The ITU and national telephone numbering administrations are supposed to look favorably on a system for addressing new services for their customers that will be run by multiple companies operating under multiple rule sets designed to create a fragmented market. The system being advocated by Verisign is one where the certainty of global addressability for everyone choosing to use ENUM services has been handed off to competing companies whose motivation is not the coordination of a global service but rather the rapid registration of names to increase each ones market share. Such services would be saying to first time users of VOIP that they should trust their global communications to a fragmented system that could deliver its benefits by only trial and error and do so with out there being anyone who would take any responsibility for the protection of the identity of the person using the global telecommunications system. Migration of PSTN users into such an uncertain jungle would take years.

The phone number may be thought of as the closest thing to a universal personal identifier these days. What can be at stake with ENUM? Think of a world where government issued phone numbers to individuals and not phone companies. This is another way of thinking about ENUM. If a system were not in place that allowed individuals to assert and protect their control of their own numbers, their ability to communicate effectively would be seriously compromised. Under such a world it is highly unlikely that most people would trust the internetworking of their global personal identifiers to an unregulated free market based system.

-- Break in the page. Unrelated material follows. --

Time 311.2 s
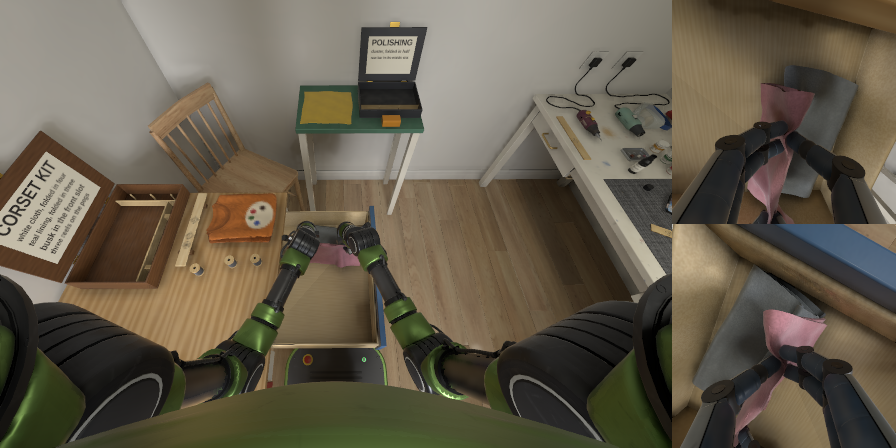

The Carriers and ILECs have come to understand this. We may safely assume that THEY and neither Rutkowski on behalf of Verisign nor Shockey on behalf of Neustar will be able to dictate the outcome. As Larry Lessig has written: Code is law. How ENUM is implemented will determine who does or does not derive vast economic benefit.

Where ICANN Would Like To Push The Internet,

p. 43

An Internet controlled by the old style telecommunication and media giants with content and delivery increasingly unified. We reprint a part of a Gary Chapman column in which Gary writes eloquently about growing concerns of the state of the net but does not tie the motivation directly to ICANN.

End Notes:

Dave Hughes Blasts Alaskan Telephone Association Before FCC -- A Look At FCC Resources For Small ISPs -- A Critique of Tauzin Dingell,

pp. 44 - 47

We publish Dave Hughes April 18, 2001 FCC filing that delivers a well deserved grilling of the Alaska Telephone Associations position on the e-rate.

We also publish an exchange between Sean Donelan and Robert Cannon of the FCC. The exchange high lights the issue of a small ISP's problems with AOL Time Warner and the difficulties it faced in taking its grievances to the FCC. Very useful pointers for ISPs with problems in the future are provided.

Finally we take a quick look at the Tauzin Dingell bill HR 1542 "Internet Freedom and Broadband Deployment Act". Jeff Pulver found it to be " remarkably disingenuous" before making an unwarranted assumption that it makes VOIP illegal. We publish a critique of the bill by Fred Goldstein from the Cyber telecom list and note that the Cannon Conyers bill HR1697 and HR 1698 does deserve support.